Het khone should not be stir-fried or deep-fried, and should not be cooked together with other ingredients or with seasonings, as this will prevent their natural flavour from coming through. The best way to prepare them is as a tom yam with no meat of any kind added, or by steaming them in a little bit of water. The steamed mushrooms are eaten with a little bowl of dipping sauce made from sliced shallots, chopped phrik khee nuu, lime and fish sauce. Nothing else is needed.
Thais have been eating het khone for a long time, although primarily in the Central region and most of all in Bangkok. In the past there were no other mushrooms to choose from.

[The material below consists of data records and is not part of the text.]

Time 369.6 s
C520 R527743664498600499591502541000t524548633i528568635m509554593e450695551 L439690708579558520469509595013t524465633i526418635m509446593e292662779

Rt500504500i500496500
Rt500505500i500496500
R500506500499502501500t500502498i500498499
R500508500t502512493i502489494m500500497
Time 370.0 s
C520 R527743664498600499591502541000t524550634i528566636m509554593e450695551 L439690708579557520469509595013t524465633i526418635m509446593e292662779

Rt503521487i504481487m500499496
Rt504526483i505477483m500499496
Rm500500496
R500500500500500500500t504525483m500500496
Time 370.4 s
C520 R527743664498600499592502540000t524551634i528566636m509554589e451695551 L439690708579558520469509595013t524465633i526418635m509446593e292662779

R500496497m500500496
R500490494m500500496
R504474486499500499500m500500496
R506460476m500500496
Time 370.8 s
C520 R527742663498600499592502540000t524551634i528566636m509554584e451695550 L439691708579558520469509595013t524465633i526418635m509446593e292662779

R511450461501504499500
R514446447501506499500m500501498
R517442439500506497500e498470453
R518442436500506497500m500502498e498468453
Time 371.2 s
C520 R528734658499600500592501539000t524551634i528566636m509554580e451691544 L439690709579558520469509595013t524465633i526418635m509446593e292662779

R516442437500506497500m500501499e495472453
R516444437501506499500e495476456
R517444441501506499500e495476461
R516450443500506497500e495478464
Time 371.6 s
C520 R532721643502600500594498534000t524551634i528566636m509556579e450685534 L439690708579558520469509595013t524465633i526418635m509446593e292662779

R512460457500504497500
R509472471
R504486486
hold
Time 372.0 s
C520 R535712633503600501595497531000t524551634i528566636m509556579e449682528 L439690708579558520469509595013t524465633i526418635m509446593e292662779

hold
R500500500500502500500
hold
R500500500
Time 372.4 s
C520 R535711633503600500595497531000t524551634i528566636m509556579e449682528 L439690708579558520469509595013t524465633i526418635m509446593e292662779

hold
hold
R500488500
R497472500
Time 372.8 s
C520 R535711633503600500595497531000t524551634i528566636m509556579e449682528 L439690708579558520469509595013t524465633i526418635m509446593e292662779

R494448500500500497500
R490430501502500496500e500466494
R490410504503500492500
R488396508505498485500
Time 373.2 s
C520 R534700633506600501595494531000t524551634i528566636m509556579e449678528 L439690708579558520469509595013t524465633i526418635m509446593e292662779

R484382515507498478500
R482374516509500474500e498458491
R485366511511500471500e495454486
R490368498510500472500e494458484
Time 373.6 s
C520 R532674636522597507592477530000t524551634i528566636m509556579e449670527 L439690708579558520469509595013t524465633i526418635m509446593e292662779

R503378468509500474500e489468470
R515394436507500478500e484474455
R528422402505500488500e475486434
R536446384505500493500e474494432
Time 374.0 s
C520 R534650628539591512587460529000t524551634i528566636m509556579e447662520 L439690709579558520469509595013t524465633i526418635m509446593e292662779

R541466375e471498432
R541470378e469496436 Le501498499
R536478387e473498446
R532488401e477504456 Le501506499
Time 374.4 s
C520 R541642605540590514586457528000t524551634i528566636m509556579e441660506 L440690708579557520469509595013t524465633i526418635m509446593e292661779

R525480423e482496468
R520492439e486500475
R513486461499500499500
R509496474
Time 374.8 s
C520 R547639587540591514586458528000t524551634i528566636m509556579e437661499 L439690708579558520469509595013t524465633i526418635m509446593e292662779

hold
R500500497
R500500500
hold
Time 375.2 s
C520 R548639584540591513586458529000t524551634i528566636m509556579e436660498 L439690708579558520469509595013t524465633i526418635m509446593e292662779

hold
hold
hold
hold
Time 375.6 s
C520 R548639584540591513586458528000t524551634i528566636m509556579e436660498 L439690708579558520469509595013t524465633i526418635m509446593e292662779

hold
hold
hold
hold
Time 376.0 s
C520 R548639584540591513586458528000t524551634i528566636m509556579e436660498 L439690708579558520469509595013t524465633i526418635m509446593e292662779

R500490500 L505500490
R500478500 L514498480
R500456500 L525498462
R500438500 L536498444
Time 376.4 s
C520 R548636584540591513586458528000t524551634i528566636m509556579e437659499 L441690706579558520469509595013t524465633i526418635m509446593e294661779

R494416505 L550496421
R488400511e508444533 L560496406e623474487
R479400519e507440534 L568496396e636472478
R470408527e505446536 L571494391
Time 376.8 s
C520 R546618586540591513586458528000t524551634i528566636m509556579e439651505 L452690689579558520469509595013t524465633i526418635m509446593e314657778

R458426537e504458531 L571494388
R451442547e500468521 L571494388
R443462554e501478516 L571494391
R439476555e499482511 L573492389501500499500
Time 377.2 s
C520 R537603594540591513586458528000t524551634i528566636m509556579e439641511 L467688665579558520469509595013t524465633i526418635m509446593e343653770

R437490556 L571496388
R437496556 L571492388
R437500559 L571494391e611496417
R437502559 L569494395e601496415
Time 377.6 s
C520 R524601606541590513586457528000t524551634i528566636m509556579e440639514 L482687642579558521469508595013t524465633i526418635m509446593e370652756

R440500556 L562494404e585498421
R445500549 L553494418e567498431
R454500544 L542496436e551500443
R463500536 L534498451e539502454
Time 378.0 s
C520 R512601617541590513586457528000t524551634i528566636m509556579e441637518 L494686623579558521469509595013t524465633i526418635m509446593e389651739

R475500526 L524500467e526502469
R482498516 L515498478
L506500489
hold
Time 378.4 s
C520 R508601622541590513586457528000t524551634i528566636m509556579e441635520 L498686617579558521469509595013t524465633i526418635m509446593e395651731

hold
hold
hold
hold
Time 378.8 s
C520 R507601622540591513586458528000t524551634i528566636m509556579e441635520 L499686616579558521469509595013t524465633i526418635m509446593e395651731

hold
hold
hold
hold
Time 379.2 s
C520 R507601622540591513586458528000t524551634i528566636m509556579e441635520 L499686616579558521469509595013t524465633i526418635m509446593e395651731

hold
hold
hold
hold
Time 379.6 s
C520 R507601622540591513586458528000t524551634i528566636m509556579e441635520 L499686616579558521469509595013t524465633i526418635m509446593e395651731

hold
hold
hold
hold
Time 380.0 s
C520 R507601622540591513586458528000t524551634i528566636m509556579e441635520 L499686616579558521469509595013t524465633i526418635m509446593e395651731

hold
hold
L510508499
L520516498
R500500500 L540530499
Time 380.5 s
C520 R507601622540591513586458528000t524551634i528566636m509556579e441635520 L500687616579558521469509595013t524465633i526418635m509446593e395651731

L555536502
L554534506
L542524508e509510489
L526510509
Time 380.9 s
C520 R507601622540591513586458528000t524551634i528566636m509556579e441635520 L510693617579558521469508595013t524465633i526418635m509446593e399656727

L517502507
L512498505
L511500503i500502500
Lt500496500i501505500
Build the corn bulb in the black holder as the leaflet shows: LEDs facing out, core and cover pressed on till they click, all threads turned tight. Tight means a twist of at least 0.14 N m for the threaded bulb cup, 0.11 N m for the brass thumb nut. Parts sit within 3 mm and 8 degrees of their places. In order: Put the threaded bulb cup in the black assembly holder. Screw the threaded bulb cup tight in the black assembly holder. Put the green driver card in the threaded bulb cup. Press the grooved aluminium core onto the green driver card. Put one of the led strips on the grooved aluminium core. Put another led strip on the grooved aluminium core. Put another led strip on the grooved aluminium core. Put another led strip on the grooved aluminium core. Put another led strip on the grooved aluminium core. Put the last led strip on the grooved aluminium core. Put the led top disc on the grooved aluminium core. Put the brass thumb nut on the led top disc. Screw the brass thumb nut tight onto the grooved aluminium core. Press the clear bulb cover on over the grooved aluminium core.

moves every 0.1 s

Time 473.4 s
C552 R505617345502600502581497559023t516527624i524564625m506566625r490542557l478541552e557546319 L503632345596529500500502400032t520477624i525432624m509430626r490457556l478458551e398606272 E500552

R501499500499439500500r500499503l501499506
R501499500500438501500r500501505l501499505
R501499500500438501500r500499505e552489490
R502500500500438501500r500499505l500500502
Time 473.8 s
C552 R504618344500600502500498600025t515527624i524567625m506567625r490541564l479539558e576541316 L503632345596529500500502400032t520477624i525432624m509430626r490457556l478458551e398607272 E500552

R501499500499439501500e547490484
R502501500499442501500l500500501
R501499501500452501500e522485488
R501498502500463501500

People in the South and in Isan had the advantage of a variety of different types, including het khone. The ones there appeared at a different time, however, bursting from the termites’ nests at the beginning of May, during the early part of the rainy season, when the same dry kind of spell followed by heavy rain brought them out. The Isan termite mushrooms had a disadvantage, however, because the fine sand that lies beneath the surface soil in that part of the country made its way into their flesh.
Nowadays people in the Central region no longer have to fret about limited mushroom options, because many varieties are cultivated commercially at farms of all sizes. Besides these types, others are imported from China, and prices are low.
As people in the Central region and Bangkok became familiar with different types of mushroom, recipes appeared that made full use of them.
All kinds of tom yam, for example use straw mushrooms or angel wing mushrooms. Tom yam kai, for example, uses the angel wing variety, as does the vegetable soup-like kaeng lieng. Sour-spicy salads like yam kunchieng (made with a sweet Chinese sausage), yam muu yaang (made with grilled pork) and yam khai khem (made with salted egg) are all made with straw mushrooms. Kaeng jued muu sap (a bland soup made with seasoned minced pork) also includes straw mushrooms. The people of the Central region, especially Bangkok, now eat all kinds of mushrooms as a regular thing.
So as the end of the rainy season comes around again, those who know how to enjoy a choice mushroom will rush off to a place where they can be sure the local people have been out gathering them before dawn, because they won’t find good, fresh ones in any market.
The mushrooms will be expensive, and they will have to be washed and cooked once they have been brought back home. In Bangkok there are not many people ready to undertake these mushroom-hunting excursions, but those who do can count on enjoying one of the treasures of Thailand’s cuisine.
Fabulous fungi: Het khone is known as the king of Thai mushrooms.